This appendix describes the choice and effect of the Minimum Standard Deviation parameter in IBIS.
Minimum Standard Deviation Too Small
In some datasets IBIS will find patterns like the one shown below:
The points for the class colored red nearly fall all on one straight line. If too small a value is chosen for the Minimum Standard Deviation, QDA or UGDA IBIS will create very narrow region covering those points and compute a very high accuracy.
However, the likelihood that such a classifier reflects biological reality is exceedingly small if the width of the class region is smaller than the random variation in gene expression inherent in the system.
Similarly an LDA classifier could compute an unrealistically high accuracy by forming a class boundary between samples which are separated by less than the natural random variation in expression in the genes.
Minimum Standard Deviation Too Large
On the other hand significant effects can be obscured by setting the Minimum Standard Deviation too large. Consider the same dataset as depicted above, only this time with a larger Minimum Standard Deviation.
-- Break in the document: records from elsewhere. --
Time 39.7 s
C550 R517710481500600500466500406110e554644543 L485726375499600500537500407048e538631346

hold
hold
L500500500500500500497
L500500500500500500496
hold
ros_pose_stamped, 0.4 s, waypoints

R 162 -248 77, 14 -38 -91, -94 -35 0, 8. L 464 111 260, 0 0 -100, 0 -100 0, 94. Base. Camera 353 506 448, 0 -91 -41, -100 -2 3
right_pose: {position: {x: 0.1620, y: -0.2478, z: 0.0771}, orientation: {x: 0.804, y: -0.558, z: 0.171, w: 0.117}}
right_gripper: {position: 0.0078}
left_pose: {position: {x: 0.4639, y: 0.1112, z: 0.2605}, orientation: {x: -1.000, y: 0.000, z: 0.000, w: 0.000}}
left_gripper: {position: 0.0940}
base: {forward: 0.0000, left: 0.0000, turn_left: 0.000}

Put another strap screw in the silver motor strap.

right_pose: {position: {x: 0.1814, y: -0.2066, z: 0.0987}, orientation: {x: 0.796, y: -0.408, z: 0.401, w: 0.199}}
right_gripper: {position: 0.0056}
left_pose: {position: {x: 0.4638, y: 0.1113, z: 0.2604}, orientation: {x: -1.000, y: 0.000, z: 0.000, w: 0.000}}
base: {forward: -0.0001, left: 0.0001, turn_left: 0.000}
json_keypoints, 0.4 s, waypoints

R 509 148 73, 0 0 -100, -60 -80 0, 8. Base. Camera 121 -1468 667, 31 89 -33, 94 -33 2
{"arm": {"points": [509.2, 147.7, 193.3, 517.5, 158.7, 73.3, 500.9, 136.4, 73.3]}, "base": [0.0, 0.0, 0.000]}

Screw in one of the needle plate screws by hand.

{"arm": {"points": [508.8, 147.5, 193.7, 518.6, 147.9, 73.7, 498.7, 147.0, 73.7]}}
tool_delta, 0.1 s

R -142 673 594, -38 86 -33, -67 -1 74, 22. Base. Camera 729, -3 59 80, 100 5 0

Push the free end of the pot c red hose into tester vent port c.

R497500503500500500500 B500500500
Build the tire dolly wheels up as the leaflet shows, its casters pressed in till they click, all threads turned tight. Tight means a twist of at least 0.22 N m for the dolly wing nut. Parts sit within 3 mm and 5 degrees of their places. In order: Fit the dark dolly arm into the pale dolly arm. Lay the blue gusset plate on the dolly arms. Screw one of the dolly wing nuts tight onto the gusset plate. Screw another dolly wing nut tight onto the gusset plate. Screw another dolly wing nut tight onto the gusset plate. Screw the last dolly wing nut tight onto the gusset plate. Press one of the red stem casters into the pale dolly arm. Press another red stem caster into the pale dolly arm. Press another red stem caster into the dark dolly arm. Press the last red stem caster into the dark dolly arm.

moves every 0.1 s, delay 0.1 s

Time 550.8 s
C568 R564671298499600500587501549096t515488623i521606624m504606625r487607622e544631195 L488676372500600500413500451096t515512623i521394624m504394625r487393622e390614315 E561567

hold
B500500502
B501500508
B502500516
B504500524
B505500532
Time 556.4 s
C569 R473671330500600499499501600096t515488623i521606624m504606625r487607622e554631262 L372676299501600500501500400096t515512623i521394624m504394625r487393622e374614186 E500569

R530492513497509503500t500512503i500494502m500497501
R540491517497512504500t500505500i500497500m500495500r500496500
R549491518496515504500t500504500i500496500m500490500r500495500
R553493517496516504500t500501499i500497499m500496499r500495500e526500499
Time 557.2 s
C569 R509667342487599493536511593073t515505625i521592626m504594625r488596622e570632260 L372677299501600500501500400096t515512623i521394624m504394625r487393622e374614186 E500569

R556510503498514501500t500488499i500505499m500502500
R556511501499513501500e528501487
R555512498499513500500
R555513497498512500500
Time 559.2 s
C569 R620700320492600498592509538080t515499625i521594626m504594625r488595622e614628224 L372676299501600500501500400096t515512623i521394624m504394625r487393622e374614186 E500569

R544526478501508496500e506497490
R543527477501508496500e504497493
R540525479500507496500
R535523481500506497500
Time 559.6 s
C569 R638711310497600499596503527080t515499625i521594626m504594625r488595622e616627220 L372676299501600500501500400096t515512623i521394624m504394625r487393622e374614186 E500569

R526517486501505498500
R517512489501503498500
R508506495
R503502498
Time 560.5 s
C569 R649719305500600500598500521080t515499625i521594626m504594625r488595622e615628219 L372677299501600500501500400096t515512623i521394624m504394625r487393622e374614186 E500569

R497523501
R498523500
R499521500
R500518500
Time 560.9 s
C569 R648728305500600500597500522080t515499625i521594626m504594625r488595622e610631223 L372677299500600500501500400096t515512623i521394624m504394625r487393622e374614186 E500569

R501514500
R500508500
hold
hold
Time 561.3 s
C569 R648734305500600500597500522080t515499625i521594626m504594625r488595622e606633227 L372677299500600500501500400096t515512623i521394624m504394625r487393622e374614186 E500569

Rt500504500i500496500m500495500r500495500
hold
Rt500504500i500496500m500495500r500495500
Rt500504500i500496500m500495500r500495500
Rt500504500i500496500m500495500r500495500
It is reasonable to suppose that the pattern here might be significant (up to the limitations of the number of samples). But as the Minimum Standard Deviation is increased, the region predicted as 'red' gets increasingly broad – and eventually circular – until the legitimate linear correlation between the two genes for the red class samples is lost. At the same time, the accuracy score for these genes as predictors goes down rapidly, as the broadening of the prediction region takes in more and more blue samples. Therefore setting the Minimum Standard Deviation much larger than the natural variation in the expression values can result in real patterns going undetected.
GeneLinker computes a suggested Minimum Standard Deviation each time the IBIS Classifier Search dialog box is opened. The suggested or default value is computed from a random sample of the data, and so the number may be different each time. Because the Minimum Standard Deviation only has an effect in rare cases, and because the random variation in the default value is small, it is not usually necessary to change the default value. If you believe you have a case like one of those described above you may wish to use a fixed estimate of the standard deviation for all IBIS runs. You may also wish to try several different values to see what effect they have on the classification accuracy and Mean Squared Error.